Late-Life Gene Therapy Boosts Lifespan in Mice by 20%

Metabolic dysfunction sits at the heart of age‑related decline, driving fat accumulation, insulin resistance, and reduced cellular energy efficiency. While lifestyle interventions such as exercise and caloric restriction can mitigate these effects, adherence is notoriously difficult, prompting researchers to seek pharmacologic mimetics. Fibroblast growth factor 21 (FGF21) has emerged as a potent endocrine regulator of glucose and lipid metabolism, and its therapeutic promise has spurred multiple drug development programs. By harnessing an adeno‑associated virus (AAV) to embed the FGF21 gene directly into skeletal muscle, scientists aim to create a self‑sustaining source of the hormone that bypasses the need for repeated dosing.
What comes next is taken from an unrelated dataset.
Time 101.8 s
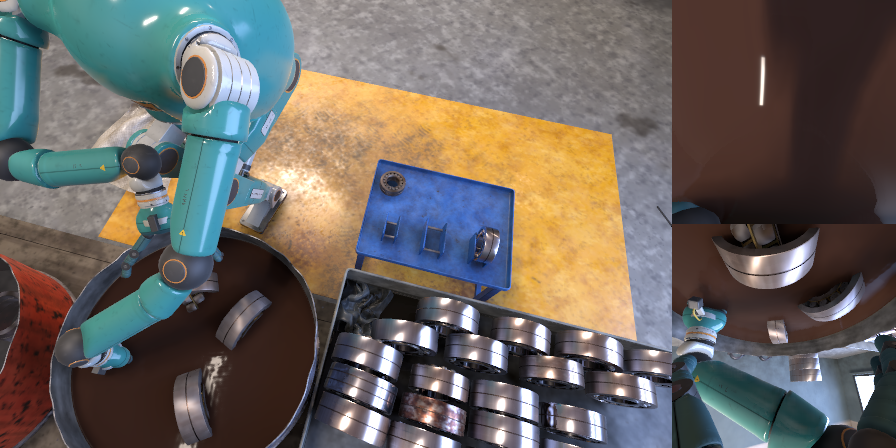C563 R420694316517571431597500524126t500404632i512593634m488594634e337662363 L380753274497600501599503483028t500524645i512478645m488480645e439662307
The Barcelona team injected AAV‑FGF21 into the leg muscles of 13‑month‑old male mice, a stage equivalent to late middle age in humans. Serum FGF21 remained elevated for months, driving a cascade of systemic benefits: mice shed excess weight without eating less, displayed superior glucose tolerance, enhanced treadmill performance, and showed cognitive scores comparable to two‑month‑old controls. Histological analysis revealed smaller adipocytes, reduced inflammatory markers, and restored mitochondrial DNA content across liver, kidney, heart, and brain. Most strikingly, median lifespan rose from 28 to 34 months, a 20 % gain achieved with a single treatment.
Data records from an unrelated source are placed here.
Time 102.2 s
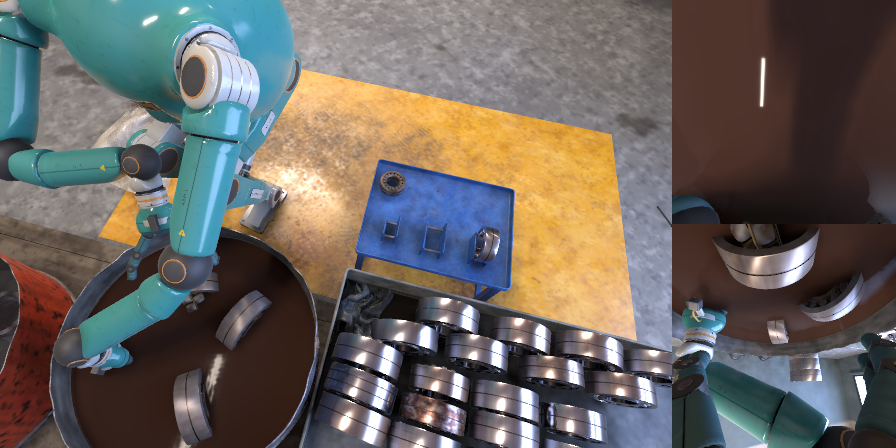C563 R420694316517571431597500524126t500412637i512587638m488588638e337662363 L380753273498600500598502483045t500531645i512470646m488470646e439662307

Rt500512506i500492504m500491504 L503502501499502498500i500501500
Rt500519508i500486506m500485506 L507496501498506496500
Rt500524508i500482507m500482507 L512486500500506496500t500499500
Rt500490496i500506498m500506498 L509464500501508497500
These findings position muscle‑restricted FGF21 gene therapy as a viable candidate for human aging interventions, especially as the platform advances toward clinical trials with Kriya Therapeutics. The study also alleviates earlier safety concerns; despite chronic hormone elevation, bone turnover markers remained stable, suggesting adult‑onset expression avoids the bone loss seen in lifelong transgenic models. If similar healthspan extensions translate to patients, the market potential spans metabolic disease, neurodegeneration, and longevity therapeutics, attracting biotech investors seeking next‑generation, one‑time gene‑based solutions.